A function $f : \{ −1,1\}^n \to \{ −1,1\}$ is a k-junta if it depends on at most $k$ of its variables. We consider the problem of tolerant testing of $k$-juntas, where the testing algorithm must accept any function that is $\epsilon$-close to some $k$-junta and reject any function that is $\epsilon'$-far from every $k'$-junta for some $\epsilon' = O(\epsilon)$ and $k' = O(k)$.
Our first result is an algorithm that solves this problem with query complexity polynomial in $k$ and $1/\epsilon$. This result is obtained via a new polynomial-time approximation algorithm for submodular function minimization (SFM) under large cardinality constraints, which holds even when only given an approximate oracle access to the function.
Our second result considers the case where $k' = k$. We show how to obtain a smooth tradeoff between the amount of tolerance and the query complexity in this setting. Specifically, we design an algorithm that, given $\rho \in (0,1)$, accepts any function that is $\epsilon \rho/16$-close to some $k$-junta and rejects any function that is $\epsilon$-far from every $k$-junta.
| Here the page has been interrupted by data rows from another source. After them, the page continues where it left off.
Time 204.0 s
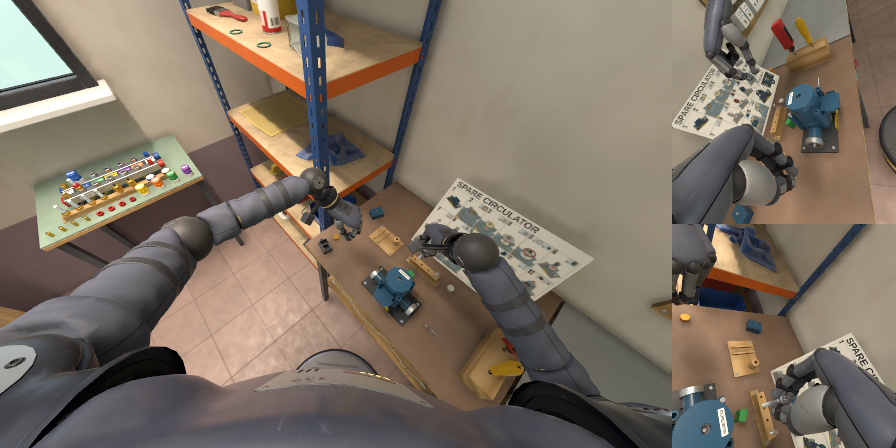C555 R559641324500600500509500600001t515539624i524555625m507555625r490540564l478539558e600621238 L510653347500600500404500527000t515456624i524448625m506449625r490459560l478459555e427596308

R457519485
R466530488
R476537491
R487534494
The query complexity of the algorithm is $O (\frac{k \log k}{\epsilon \rho (1-\rho)^k})$.
Finally, we show how to apply the second result to the problem of tolerant isomorphism testing between two unknown Boolean functions $f$ and $g$. We give an algorithm for this problem whose query complexity only depends on the (unknown) smallest $k$ such that either $f$ or $g$ is close to being a $k$-junta.